Abstract:
Boosting is a generic statistical process for generating accurate classifier ensembles from only
a moderately accurate learning algorithm. AdaBoost (Adaptive Boosting) is a machine learning
algorithm that iteratively fits a number of classifiers on the training data and forms a linear combination
of these classifiers to form a final ensemble. This dissertation presents our three major
contributions to boosting based ensemble learning literature which includes two multi-class ensemble
learning algorithms, a novel way to incorporate domain knowledge into a variety of boosting
algorithms and an application of boosting in a connectionist framework to learn a feed-forward
artificial neural network.
To learn a multi-class classifier a new multi-class boosting algorithm, called M-Boost, has
been proposed that introduces novel classifier selection and classifier combining rules.
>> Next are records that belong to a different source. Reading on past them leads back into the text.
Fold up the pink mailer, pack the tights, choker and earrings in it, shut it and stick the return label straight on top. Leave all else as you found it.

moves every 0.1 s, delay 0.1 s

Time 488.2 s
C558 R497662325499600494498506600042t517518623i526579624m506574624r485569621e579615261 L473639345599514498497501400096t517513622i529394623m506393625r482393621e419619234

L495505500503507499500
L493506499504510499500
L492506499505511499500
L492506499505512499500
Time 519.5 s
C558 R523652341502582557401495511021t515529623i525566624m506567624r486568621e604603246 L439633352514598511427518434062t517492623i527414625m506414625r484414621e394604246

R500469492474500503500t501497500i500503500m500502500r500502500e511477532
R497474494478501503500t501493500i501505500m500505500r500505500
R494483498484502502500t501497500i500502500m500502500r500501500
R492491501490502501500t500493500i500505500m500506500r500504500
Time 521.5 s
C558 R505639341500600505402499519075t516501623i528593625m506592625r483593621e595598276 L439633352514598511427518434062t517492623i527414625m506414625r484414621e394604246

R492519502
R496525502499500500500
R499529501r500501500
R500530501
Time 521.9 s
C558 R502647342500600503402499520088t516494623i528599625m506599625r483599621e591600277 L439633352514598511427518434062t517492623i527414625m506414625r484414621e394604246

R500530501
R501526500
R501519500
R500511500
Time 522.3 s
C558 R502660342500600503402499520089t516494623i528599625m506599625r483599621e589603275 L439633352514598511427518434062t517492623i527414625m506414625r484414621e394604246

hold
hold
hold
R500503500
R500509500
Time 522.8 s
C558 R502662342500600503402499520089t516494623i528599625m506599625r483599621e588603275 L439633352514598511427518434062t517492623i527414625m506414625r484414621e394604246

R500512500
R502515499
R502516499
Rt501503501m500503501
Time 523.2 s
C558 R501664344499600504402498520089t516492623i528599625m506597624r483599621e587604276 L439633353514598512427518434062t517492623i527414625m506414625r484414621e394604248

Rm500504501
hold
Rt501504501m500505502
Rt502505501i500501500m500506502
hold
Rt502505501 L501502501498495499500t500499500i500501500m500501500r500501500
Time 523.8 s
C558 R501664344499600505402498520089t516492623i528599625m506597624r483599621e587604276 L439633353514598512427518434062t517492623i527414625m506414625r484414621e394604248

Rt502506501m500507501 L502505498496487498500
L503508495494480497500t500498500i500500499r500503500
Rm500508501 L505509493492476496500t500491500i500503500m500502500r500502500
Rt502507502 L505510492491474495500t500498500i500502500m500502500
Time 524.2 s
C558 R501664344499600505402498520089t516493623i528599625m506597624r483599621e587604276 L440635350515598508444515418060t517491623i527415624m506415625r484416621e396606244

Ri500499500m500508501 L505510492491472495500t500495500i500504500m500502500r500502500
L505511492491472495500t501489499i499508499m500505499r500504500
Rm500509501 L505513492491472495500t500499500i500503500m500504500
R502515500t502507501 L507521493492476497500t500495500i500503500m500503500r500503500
M-Boost
uses a simple partitioning algorithm (i.e., decision stumps) as base classifier to handle a multi-class
problem without breaking it into multiple binary problems. It uses a global optimality measures for
selecting a weak classifier as compared to standard AdaBoost variants that use a localized greedy
approach. It also uses a confidence based reweighing strategy for training examples as opposed
to standard exponential multiplicative factor. Finally, M-Boost outputs a probability distribution
over classes rather than a binary classification decision. The algorithm has been tested for eleven
datasets from UCI repository and has consistently performed much better for 9 out of 11 datasets
in terms of classification accuracy.
Another multi-class ensemble learning algorithm, CBC: Cascaded Boosted Classifiers, is also
presented that creates a multiclass ensemble by learning a cascade of boosted classifiers. It does
not require explicit encoding of the given multiclass problem, rather it learns a multi-split decision
tree and implicitly learns the encoding as well. In our recursive approach, an optimal partition of
all classes is selected from the set of all possible partitions and training examples are relabeled.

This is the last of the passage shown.